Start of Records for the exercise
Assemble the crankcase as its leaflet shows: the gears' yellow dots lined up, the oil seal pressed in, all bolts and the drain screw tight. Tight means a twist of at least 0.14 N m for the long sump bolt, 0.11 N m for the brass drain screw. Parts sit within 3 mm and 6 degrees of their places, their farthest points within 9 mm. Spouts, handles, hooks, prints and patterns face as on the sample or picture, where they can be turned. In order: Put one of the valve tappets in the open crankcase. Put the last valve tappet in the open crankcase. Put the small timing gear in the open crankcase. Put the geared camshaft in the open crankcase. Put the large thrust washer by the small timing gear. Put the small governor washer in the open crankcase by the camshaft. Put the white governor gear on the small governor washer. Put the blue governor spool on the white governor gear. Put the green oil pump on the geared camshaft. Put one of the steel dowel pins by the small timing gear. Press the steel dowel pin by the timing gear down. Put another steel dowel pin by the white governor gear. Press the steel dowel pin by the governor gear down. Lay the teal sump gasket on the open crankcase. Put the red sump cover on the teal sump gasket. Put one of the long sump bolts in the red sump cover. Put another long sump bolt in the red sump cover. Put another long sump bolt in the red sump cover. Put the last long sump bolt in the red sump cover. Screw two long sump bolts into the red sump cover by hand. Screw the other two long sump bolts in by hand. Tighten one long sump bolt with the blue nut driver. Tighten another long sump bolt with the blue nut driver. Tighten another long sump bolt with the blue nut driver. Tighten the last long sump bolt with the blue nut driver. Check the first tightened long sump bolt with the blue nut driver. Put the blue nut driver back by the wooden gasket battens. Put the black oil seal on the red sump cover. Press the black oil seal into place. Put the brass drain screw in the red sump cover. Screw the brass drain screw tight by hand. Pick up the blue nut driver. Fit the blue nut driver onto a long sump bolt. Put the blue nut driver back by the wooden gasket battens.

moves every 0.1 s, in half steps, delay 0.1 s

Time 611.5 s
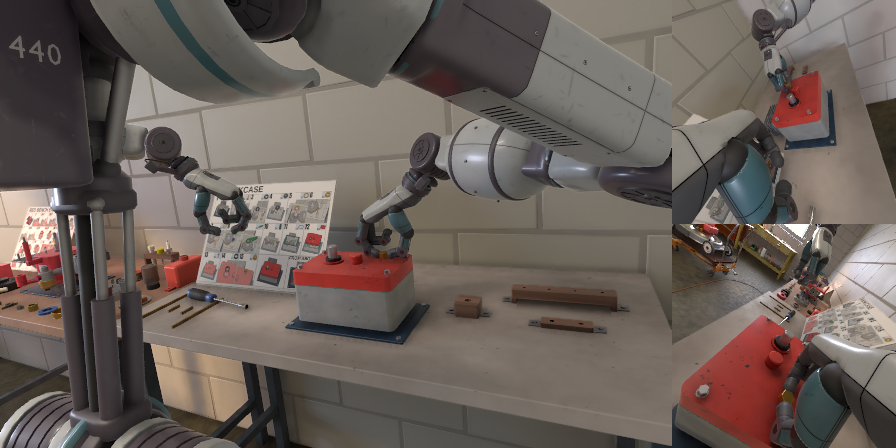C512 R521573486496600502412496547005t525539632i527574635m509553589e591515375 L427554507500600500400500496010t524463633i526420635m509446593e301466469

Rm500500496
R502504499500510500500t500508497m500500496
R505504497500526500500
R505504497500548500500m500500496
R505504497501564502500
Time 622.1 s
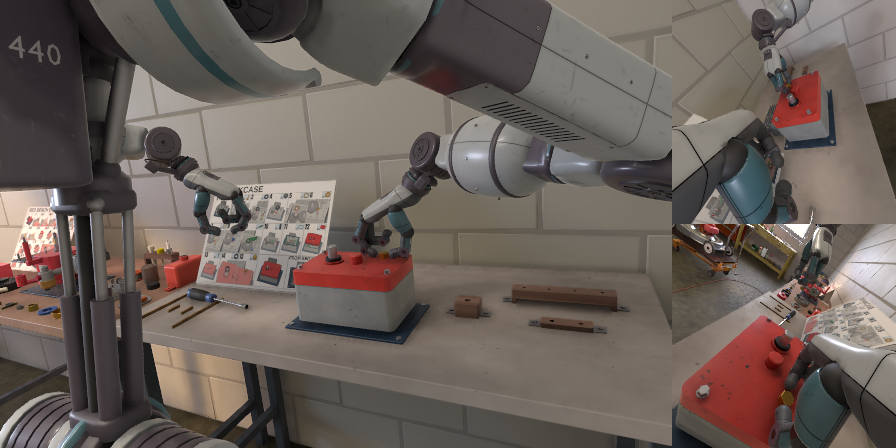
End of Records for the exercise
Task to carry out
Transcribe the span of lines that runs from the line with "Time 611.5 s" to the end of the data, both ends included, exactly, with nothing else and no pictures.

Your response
Time 611.5 s
C512 R521573486496600502412496547005t525539632i527574635m509553589e591515375 L427554507500600500400500496010t524463633i526420635m509446593e301466469

Rm500500496
R502504499500510500500t500508497m500500496
R505504497500526500500
R505504497500548500500m500500496
R505504497501564502500
Time 622.1 s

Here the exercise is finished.